The GP referred Brian to the medical assessment unit at University Hospital Galway (UHG) so they could bypass casualty. They were given an appointment for 1pm.
Catherine helped Brian wash and dress, then she and Annette helped him into the jeep. Catherine drove to the hospital. When they arrived, they struggled to get Brian inside the building - his right side was now completely without power.
"When they told us he'd had a stroke, it was terribly upsetting - the shock was something else," Catherine says. "It was awful having to tell the children. They had always known Brian as a competent man. This was a most perplexing stroke for everyone involved."

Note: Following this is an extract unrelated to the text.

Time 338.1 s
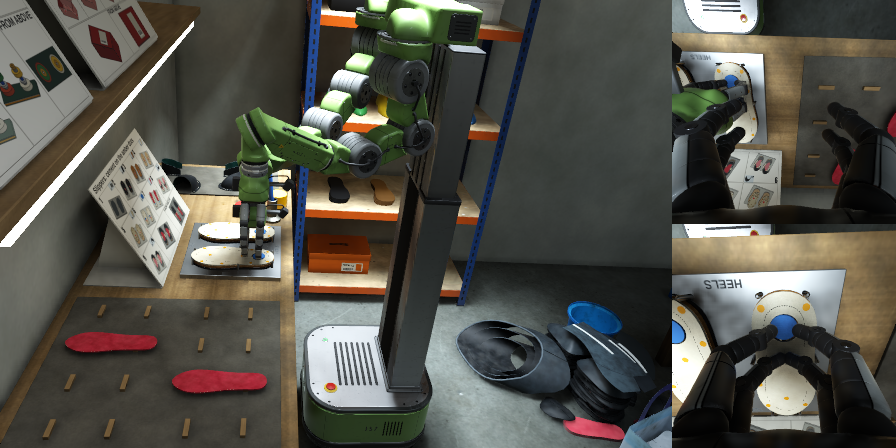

Brian says his deterioration was sudden. "On the Wednesday, when Catherine took me to the doctor, I was still able to get in and out of the car, and my blood pressure was normal. But, by Thursday, I needed someone on each side to help me walk. They discovered I had a clot on the brain. I had no power in my right side, including my trunk, so I kept falling over. I went from being someone who was very active to being someone who couldn't walk."
Brian was in the acute stroke unit for three weeks, and spent a further 10 weeks at Merlin Park University Hospital. He worried that he would have a second stroke, but a consultant said that given the treatment he was receiving, he would be unlikely to experience another episode. Putting his trust in the doctor, he felt reassured.
He also welcomed an assurance from the matron that he would be able to ride his treasured Harley-Davidson again one day.
In the meantime, he had to rely on others. "I was used to doing everything for myself, so now I had to learn how to ask for help. Friends offered to do everything from looking after my bees to bailing my boat," Brian says.
After he left hospital, Brian went to the National Rehabilitation Hospital in Dublin, where he had intense speech and physical therapy for five weeks. "I looked at all this as a life experience. Whatever the medical experts told me to do, I did," he says. "I worked hard on my recovery."
Once home, Brian attended courses for people with brain injuries. He also signed up with Croi, a Galway-based organisation dedicated to fighting heart disease and stroke. They offer a range of programmes for people who have had strokes, and for those who have had cardiac events. Members of the public can also avail of a range of programmes that aim to prevent disease, save lives, and promote recovery and wellbeing.
"They designed an exercise programme for me," says Brian. "I do yoga at Croi and I get all my medical tests done through them."
According to Croi, strokes occur when a blood vessel in the brain bursts or becomes blocked by a clot. Warning signs may include sudden weakness in the face, arms or legs, loss of balance, confusion, trouble talking or severe headache. Brian is already back on his Harley-Davidson to help raise funds for Croi - an organisation that has done so much to help him.